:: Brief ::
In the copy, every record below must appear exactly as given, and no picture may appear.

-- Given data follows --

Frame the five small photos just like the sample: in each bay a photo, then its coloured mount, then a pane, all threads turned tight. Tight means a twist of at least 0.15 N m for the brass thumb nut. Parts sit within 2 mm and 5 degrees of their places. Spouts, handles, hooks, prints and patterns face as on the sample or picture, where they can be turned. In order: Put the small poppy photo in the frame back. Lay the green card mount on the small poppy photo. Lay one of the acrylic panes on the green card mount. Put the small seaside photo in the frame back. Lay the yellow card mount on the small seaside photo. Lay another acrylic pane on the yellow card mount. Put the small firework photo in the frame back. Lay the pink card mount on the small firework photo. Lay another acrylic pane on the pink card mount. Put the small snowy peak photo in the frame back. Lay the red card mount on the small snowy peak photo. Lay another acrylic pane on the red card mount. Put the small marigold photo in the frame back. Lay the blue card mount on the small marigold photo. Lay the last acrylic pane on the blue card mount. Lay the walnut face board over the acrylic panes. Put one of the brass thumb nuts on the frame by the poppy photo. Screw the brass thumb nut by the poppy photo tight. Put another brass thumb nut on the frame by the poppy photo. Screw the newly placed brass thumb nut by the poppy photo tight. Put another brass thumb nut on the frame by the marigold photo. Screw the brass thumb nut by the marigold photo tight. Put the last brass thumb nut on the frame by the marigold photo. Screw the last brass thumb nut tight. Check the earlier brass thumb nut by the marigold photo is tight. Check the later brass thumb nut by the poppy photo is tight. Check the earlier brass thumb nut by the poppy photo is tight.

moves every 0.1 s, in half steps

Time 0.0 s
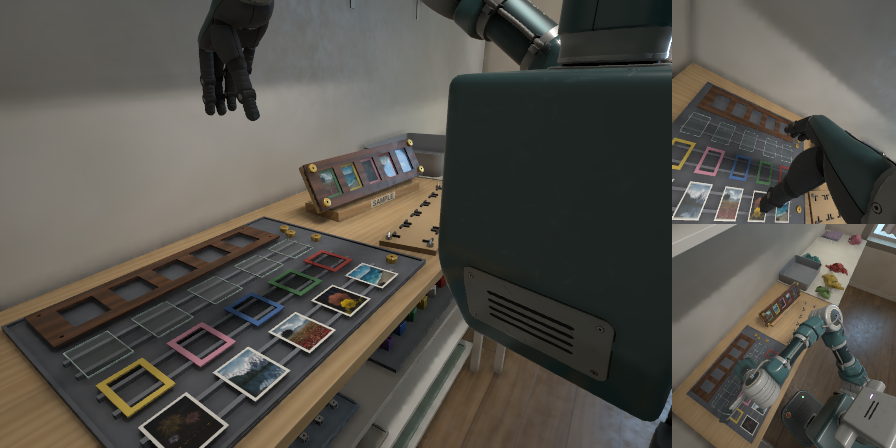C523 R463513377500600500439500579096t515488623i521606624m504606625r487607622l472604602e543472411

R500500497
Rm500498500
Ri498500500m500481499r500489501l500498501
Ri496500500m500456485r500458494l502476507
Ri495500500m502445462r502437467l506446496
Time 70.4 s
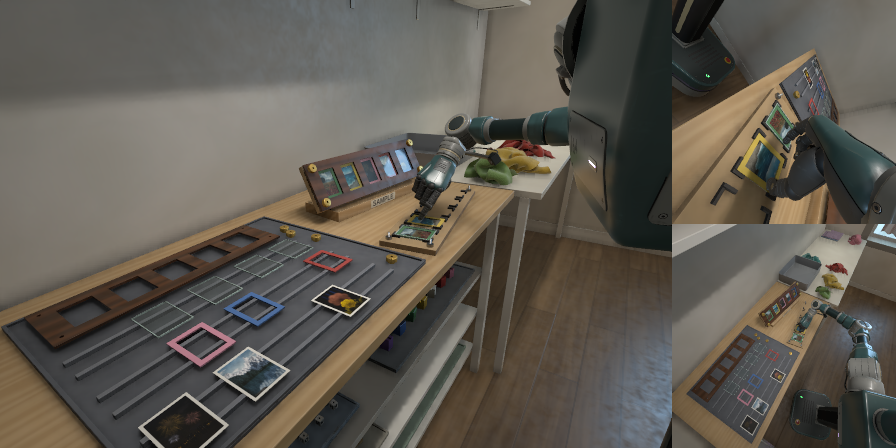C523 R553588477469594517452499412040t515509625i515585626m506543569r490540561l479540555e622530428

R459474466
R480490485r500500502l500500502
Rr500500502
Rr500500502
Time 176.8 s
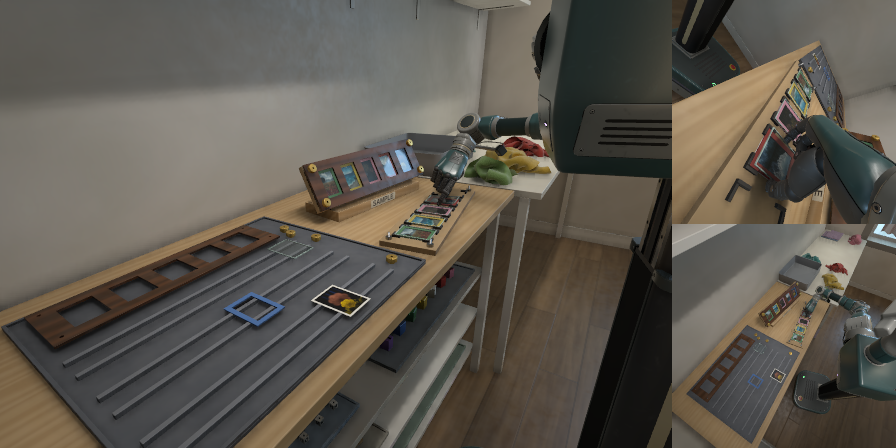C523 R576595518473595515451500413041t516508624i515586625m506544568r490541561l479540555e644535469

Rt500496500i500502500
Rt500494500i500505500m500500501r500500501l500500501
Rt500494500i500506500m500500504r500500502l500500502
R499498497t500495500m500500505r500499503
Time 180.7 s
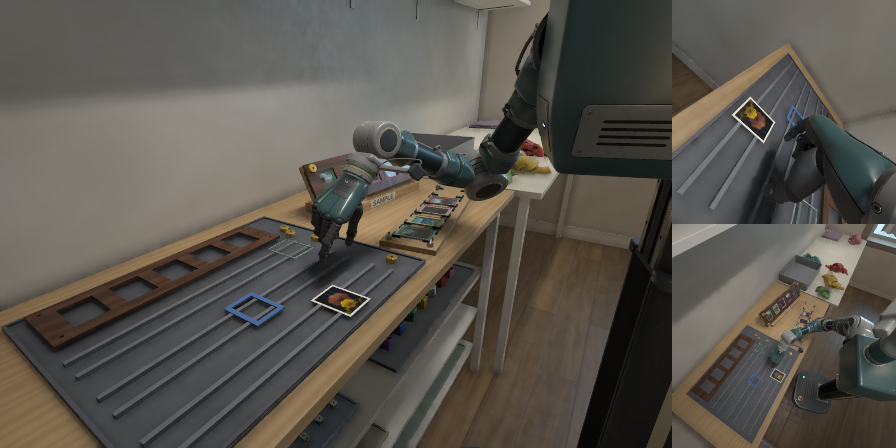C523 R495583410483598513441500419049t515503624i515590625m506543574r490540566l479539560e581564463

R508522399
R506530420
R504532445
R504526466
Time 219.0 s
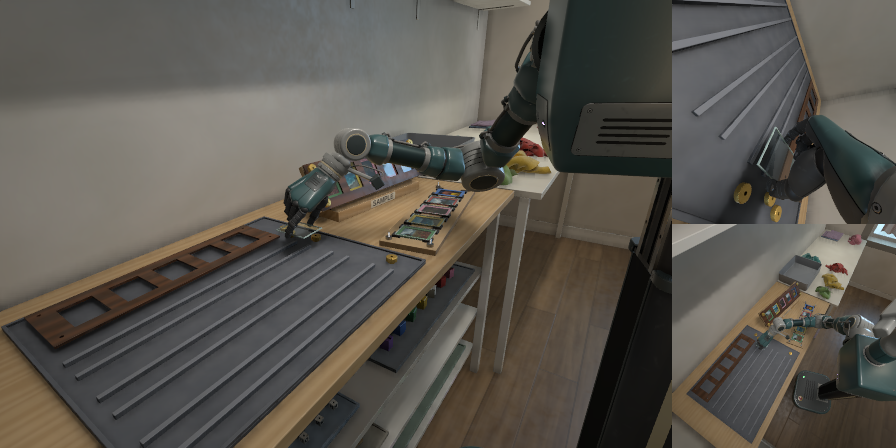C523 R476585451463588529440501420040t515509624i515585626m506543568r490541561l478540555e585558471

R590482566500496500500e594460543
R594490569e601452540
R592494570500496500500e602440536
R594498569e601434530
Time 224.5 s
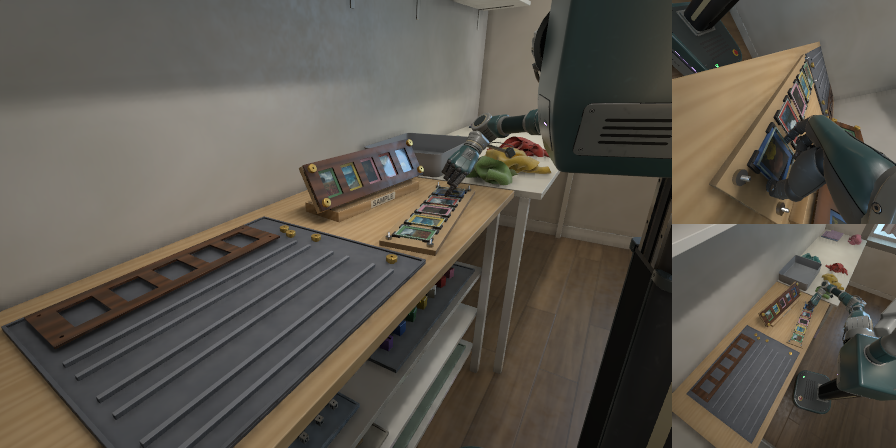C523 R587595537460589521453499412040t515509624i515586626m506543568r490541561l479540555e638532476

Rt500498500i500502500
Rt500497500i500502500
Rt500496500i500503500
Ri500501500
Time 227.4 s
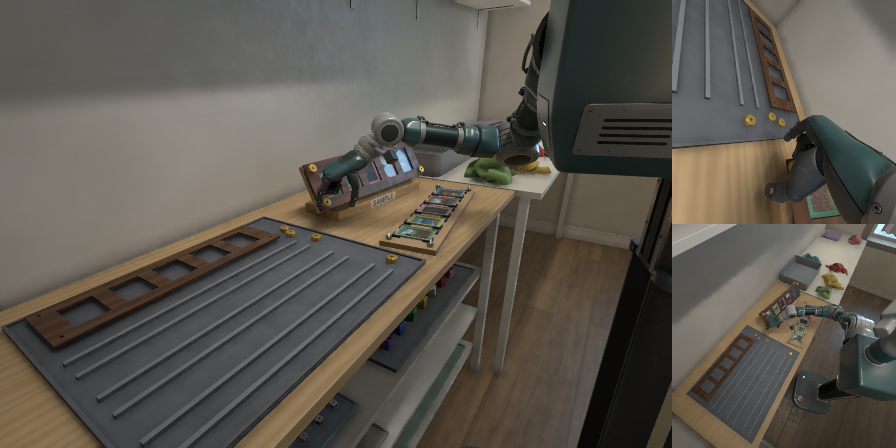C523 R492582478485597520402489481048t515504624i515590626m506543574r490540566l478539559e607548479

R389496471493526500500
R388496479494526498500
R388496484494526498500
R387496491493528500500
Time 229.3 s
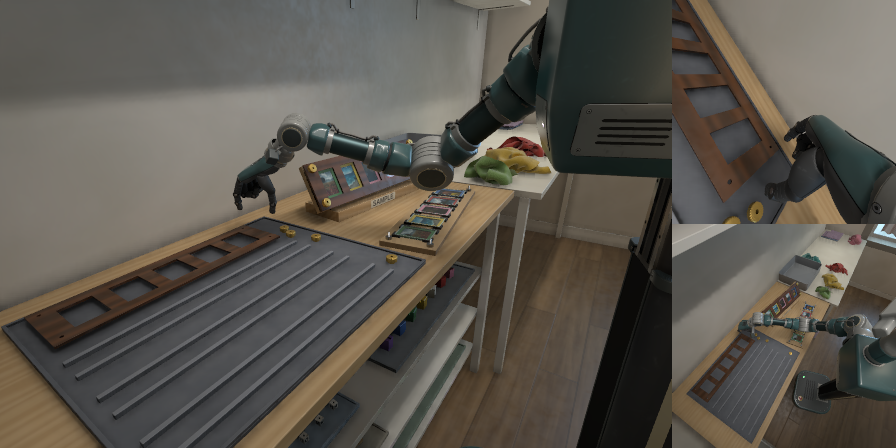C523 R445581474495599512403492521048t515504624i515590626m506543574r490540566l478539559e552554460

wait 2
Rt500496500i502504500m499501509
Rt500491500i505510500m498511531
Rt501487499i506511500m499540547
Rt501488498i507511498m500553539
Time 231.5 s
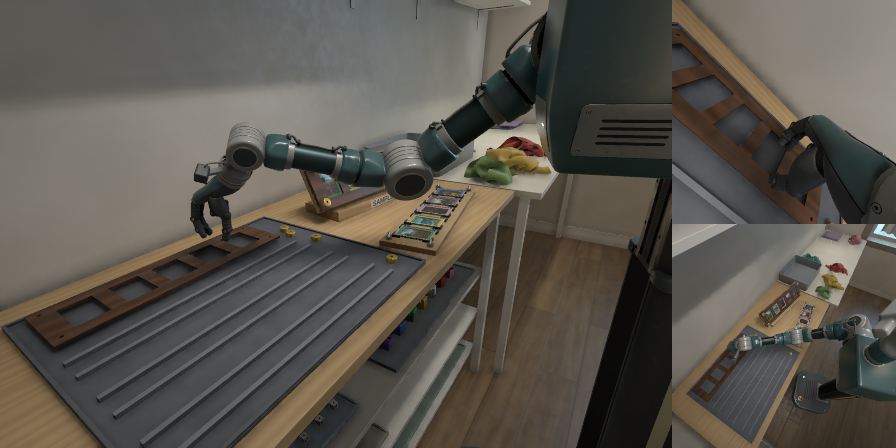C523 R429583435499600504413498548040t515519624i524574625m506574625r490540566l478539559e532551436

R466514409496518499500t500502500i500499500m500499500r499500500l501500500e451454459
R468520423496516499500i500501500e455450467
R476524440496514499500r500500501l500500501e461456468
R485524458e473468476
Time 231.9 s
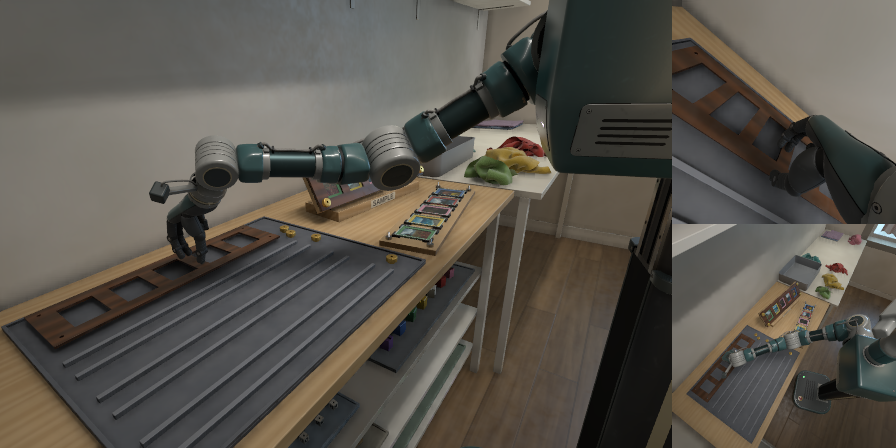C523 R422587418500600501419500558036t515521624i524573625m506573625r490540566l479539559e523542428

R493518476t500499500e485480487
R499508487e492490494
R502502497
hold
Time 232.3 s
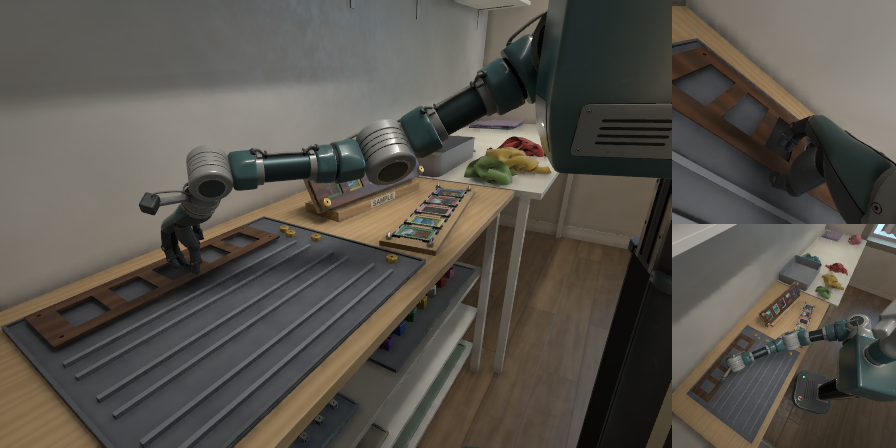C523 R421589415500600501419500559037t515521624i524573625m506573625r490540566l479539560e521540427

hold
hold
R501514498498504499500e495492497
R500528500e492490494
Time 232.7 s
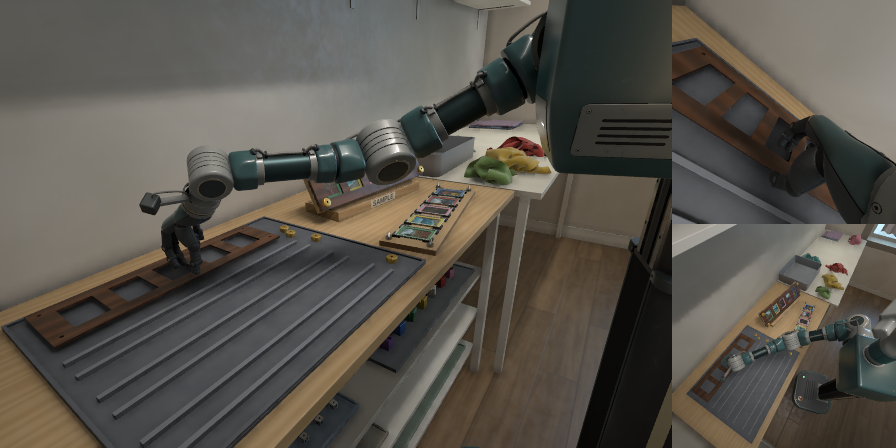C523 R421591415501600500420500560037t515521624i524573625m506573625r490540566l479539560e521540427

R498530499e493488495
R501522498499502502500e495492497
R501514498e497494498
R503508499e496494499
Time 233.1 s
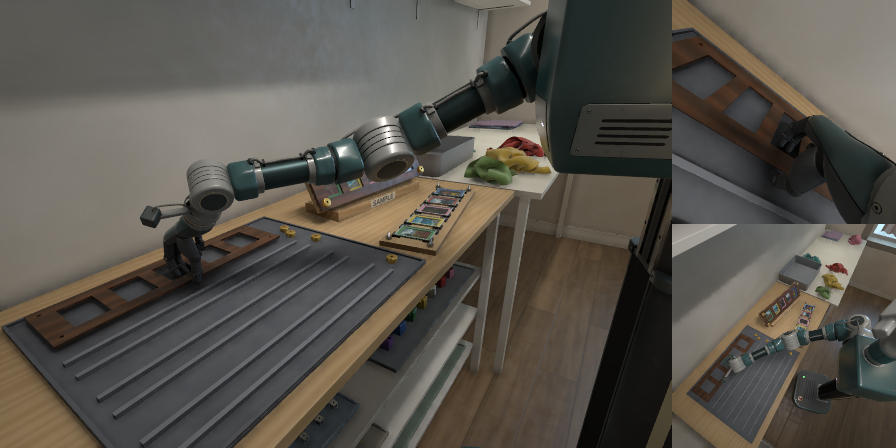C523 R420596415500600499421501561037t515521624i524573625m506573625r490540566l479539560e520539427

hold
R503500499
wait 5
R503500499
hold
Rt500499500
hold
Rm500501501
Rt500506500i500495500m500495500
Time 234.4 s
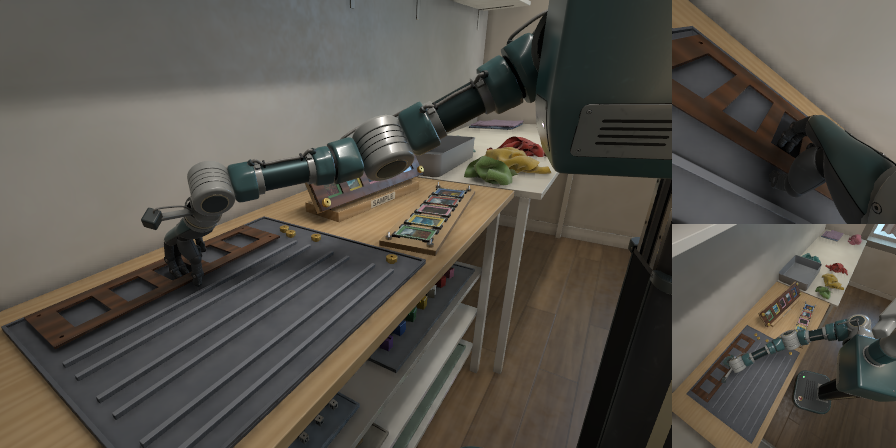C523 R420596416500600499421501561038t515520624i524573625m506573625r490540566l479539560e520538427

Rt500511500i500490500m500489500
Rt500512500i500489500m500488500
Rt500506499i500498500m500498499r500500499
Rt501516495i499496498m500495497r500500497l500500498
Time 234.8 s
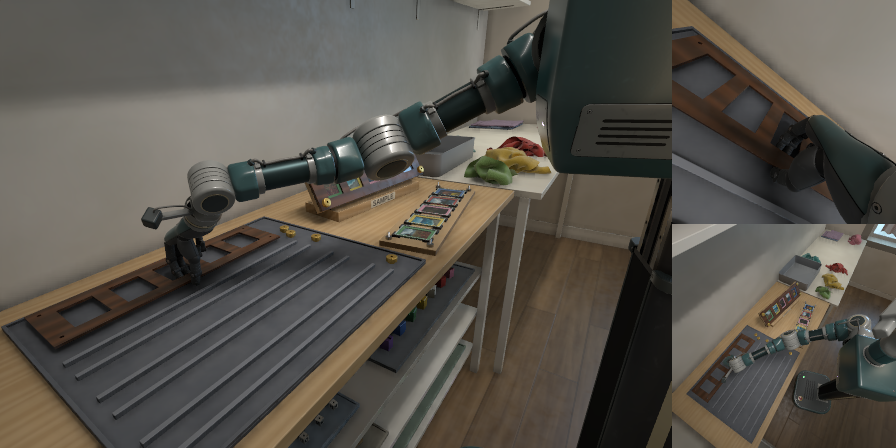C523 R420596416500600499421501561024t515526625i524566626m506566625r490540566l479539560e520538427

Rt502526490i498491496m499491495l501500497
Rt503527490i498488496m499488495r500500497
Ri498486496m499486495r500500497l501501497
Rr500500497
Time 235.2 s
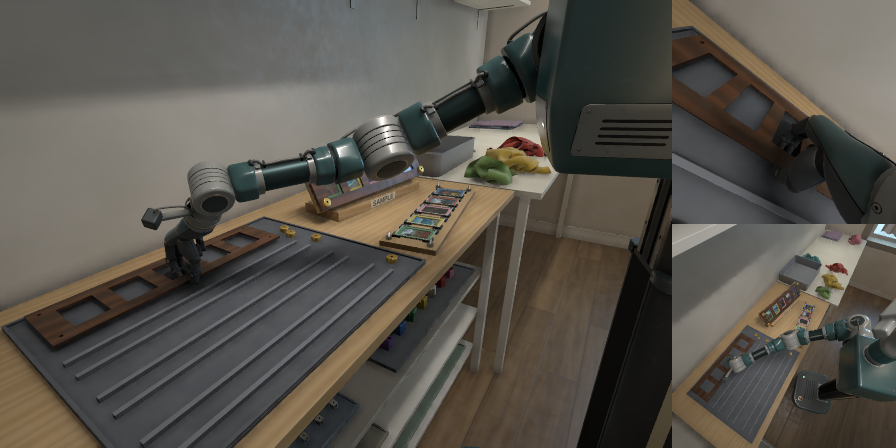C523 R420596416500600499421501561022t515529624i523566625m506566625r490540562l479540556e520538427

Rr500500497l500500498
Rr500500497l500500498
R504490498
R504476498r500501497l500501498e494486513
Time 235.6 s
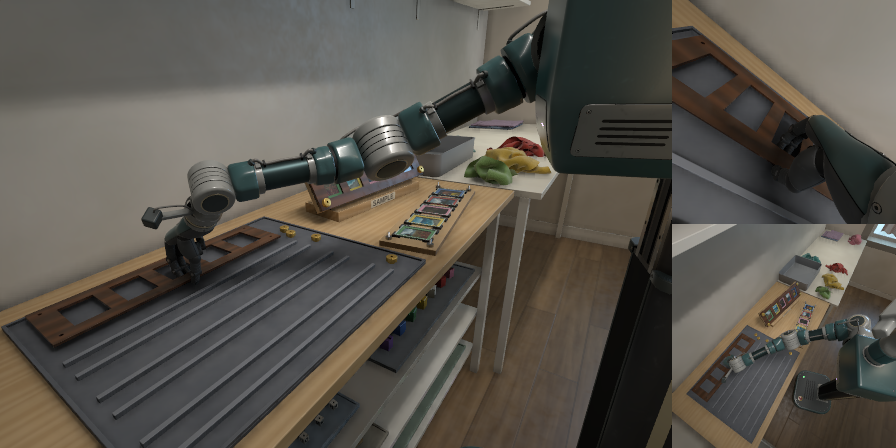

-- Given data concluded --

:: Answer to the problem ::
Frame the five small photos just like the sample: in each bay a photo, then its coloured mount, then a pane, all threads turned tight. Tight means a twist of at least 0.15 N m for the brass thumb nut. Parts sit within 2 mm and 5 degrees of their places. Spouts, handles, hooks, prints and patterns face as on the sample or picture, where they can be turned. In order: Put the small poppy photo in the frame back. Lay the green card mount on the small poppy photo. Lay one of the acrylic panes on the green card mount. Put the small seaside photo in the frame back. Lay the yellow card mount on the small seaside photo. Lay another acrylic pane on the yellow card mount. Put the small firework photo in the frame back. Lay the pink card mount on the small firework photo. Lay another acrylic pane on the pink card mount. Put the small snowy peak photo in the frame back. Lay the red card mount on the small snowy peak photo. Lay another acrylic pane on the red card mount. Put the small marigold photo in the frame back. Lay the blue card mount on the small marigold photo. Lay the last acrylic pane on the blue card mount. Lay the walnut face board over the acrylic panes. Put one of the brass thumb nuts on the frame by the poppy photo. Screw the brass thumb nut by the poppy photo tight. Put another brass thumb nut on the frame by the poppy photo. Screw the newly placed brass thumb nut by the poppy photo tight. Put another brass thumb nut on the frame by the marigold photo. Screw the brass thumb nut by the marigold photo tight. Put the last brass thumb nut on the frame by the marigold photo. Screw the last brass thumb nut tight. Check the earlier brass thumb nut by the marigold photo is tight. Check the later brass thumb nut by the poppy photo is tight. Check the earlier brass thumb nut by the poppy photo is tight.

moves every 0.1 s, in half steps

Time 0.0 s
C523 R463513377500600500439500579096t515488623i521606624m504606625r487607622l472604602e543472411

R500500497
Rm500498500
Ri498500500m500481499r500489501l500498501
Ri496500500m500456485r500458494l502476507
Ri495500500m502445462r502437467l506446496
Time 70.4 s
C523 R553588477469594517452499412040t515509625i515585626m506543569r490540561l479540555e622530428

R459474466
R480490485r500500502l500500502
Rr500500502
Rr500500502
Time 176.8 s
C523 R576595518473595515451500413041t516508624i515586625m506544568r490541561l479540555e644535469

Rt500496500i500502500
Rt500494500i500505500m500500501r500500501l500500501
Rt500494500i500506500m500500504r500500502l500500502
R499498497t500495500m500500505r500499503
Time 180.7 s
C523 R495583410483598513441500419049t515503624i515590625m506543574r490540566l479539560e581564463

R508522399
R506530420
R504532445
R504526466
Time 219.0 s
C523 R476585451463588529440501420040t515509624i515585626m506543568r490541561l478540555e585558471

R590482566500496500500e594460543
R594490569e601452540
R592494570500496500500e602440536
R594498569e601434530
Time 224.5 s
C523 R587595537460589521453499412040t515509624i515586626m506543568r490541561l479540555e638532476

Rt500498500i500502500
Rt500497500i500502500
Rt500496500i500503500
Ri500501500
Time 227.4 s
C523 R492582478485597520402489481048t515504624i515590626m506543574r490540566l478539559e607548479

R389496471493526500500
R388496479494526498500
R388496484494526498500
R387496491493528500500
Time 229.3 s
C523 R445581474495599512403492521048t515504624i515590626m506543574r490540566l478539559e552554460

wait 2
Rt500496500i502504500m499501509
Rt500491500i505510500m498511531
Rt501487499i506511500m499540547
Rt501488498i507511498m500553539
Time 231.5 s
C523 R429583435499600504413498548040t515519624i524574625m506574625r490540566l478539559e532551436

R466514409496518499500t500502500i500499500m500499500r499500500l501500500e451454459
R468520423496516499500i500501500e455450467
R476524440496514499500r500500501l500500501e461456468
R485524458e473468476
Time 231.9 s
C523 R422587418500600501419500558036t515521624i524573625m506573625r490540566l479539559e523542428

R493518476t500499500e485480487
R499508487e492490494
R502502497
hold
Time 232.3 s
C523 R421589415500600501419500559037t515521624i524573625m506573625r490540566l479539560e521540427

hold
hold
R501514498498504499500e495492497
R500528500e492490494
Time 232.7 s
C523 R421591415501600500420500560037t515521624i524573625m506573625r490540566l479539560e521540427

R498530499e493488495
R501522498499502502500e495492497
R501514498e497494498
R503508499e496494499
Time 233.1 s
C523 R420596415500600499421501561037t515521624i524573625m506573625r490540566l479539560e520539427

hold
R503500499
wait 5
R503500499
hold
Rt500499500
hold
Rm500501501
Rt500506500i500495500m500495500
Time 234.4 s
C523 R420596416500600499421501561038t515520624i524573625m506573625r490540566l479539560e520538427

Rt500511500i500490500m500489500
Rt500512500i500489500m500488500
Rt500506499i500498500m500498499r500500499
Rt501516495i499496498m500495497r500500497l500500498
Time 234.8 s
C523 R420596416500600499421501561024t515526625i524566626m506566625r490540566l479539560e520538427

Rt502526490i498491496m499491495l501500497
Rt503527490i498488496m499488495r500500497
Ri498486496m499486495r500500497l501501497
Rr500500497
Time 235.2 s
C523 R420596416500600499421501561022t515529624i523566625m506566625r490540562l479540556e520538427

Rr500500497l500500498
Rr500500497l500500498
R504490498
R504476498r500501497l500501498e494486513
Time 235.6 s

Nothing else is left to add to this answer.